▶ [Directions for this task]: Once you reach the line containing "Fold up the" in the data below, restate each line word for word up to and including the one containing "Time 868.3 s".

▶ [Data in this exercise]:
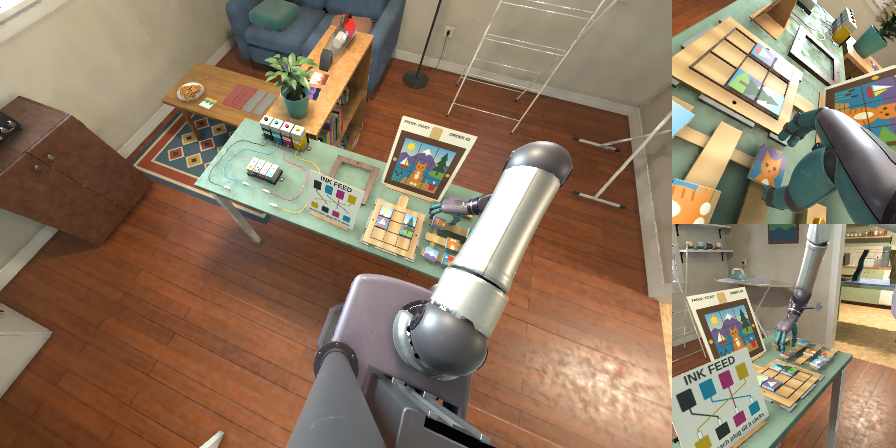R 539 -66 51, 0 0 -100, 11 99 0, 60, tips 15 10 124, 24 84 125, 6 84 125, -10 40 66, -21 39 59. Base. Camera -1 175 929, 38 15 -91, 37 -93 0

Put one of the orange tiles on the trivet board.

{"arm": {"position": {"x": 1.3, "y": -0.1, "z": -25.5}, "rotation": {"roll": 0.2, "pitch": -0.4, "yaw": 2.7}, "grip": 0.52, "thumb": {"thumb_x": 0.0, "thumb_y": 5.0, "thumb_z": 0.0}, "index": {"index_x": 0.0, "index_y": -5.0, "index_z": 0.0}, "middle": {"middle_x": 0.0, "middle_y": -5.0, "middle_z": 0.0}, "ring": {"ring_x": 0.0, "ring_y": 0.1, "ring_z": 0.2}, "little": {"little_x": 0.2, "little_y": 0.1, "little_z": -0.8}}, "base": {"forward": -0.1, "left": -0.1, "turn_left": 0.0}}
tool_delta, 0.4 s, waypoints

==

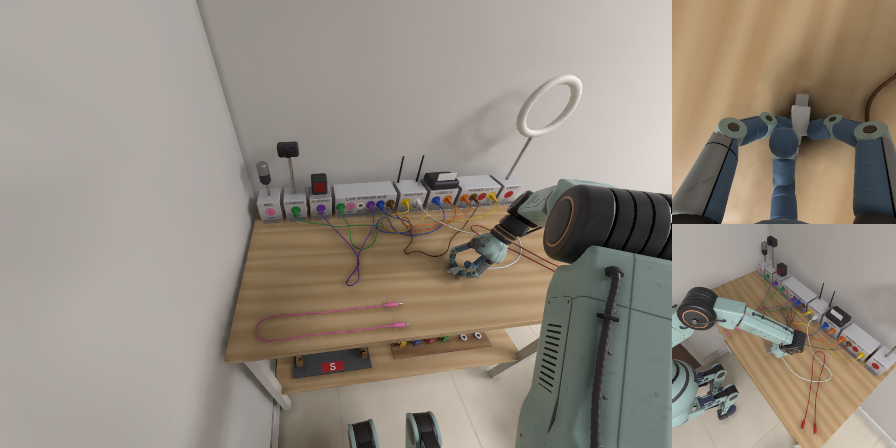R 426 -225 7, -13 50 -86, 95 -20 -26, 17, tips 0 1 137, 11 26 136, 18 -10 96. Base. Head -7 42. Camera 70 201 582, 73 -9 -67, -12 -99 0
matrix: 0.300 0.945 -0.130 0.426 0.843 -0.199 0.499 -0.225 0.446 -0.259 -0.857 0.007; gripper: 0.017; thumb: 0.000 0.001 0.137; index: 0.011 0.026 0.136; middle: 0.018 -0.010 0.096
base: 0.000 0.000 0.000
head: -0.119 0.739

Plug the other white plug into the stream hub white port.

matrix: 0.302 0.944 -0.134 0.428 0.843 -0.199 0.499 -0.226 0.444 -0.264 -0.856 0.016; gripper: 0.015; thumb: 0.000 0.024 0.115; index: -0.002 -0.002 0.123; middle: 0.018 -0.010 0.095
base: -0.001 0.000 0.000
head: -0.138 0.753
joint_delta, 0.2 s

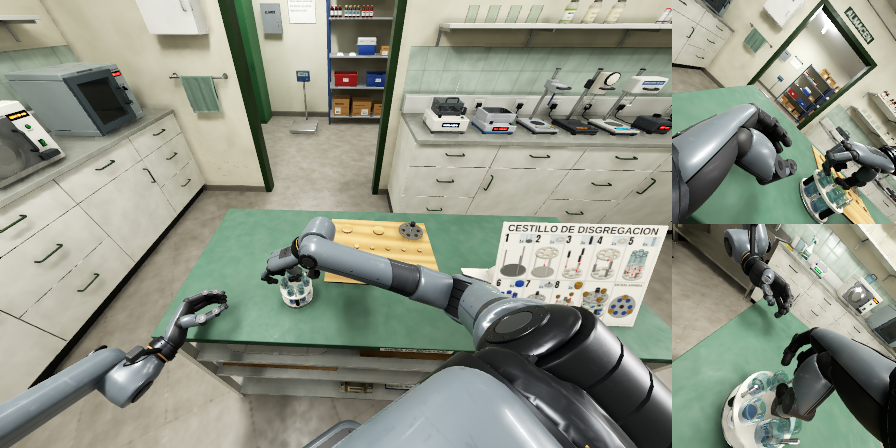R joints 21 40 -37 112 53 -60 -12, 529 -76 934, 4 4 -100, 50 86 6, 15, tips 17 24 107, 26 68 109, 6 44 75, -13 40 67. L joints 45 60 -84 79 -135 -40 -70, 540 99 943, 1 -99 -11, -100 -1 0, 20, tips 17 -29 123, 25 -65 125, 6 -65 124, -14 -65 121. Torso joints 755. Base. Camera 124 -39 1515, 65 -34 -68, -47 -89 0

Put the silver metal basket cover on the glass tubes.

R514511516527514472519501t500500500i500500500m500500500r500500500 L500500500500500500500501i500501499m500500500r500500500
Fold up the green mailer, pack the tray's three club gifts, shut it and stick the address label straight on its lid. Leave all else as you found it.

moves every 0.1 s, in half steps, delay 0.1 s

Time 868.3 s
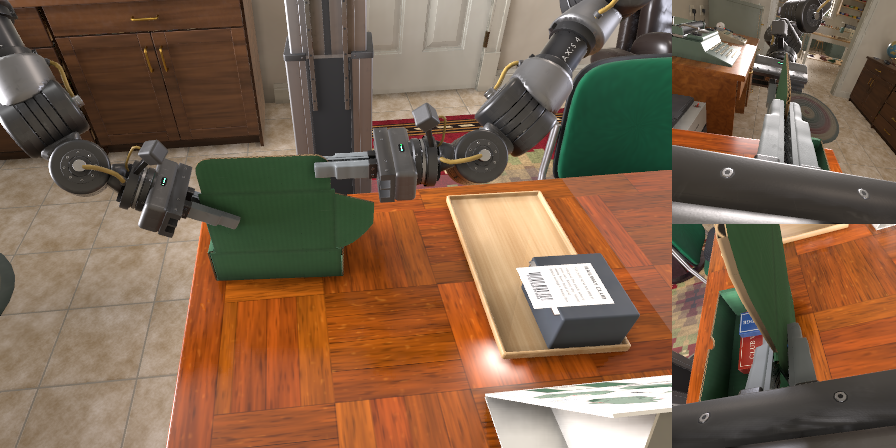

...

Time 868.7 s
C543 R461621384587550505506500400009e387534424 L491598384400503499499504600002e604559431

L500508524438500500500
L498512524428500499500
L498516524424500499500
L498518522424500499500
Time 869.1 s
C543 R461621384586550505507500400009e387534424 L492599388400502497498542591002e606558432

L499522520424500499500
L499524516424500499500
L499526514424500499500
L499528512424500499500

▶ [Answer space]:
Fold up the green mailer, pack the tray's three club gifts, shut it and stick the address label straight on its lid. Leave all else as you found it.

moves every 0.1 s, in half steps, delay 0.1 s

Time 868.3 s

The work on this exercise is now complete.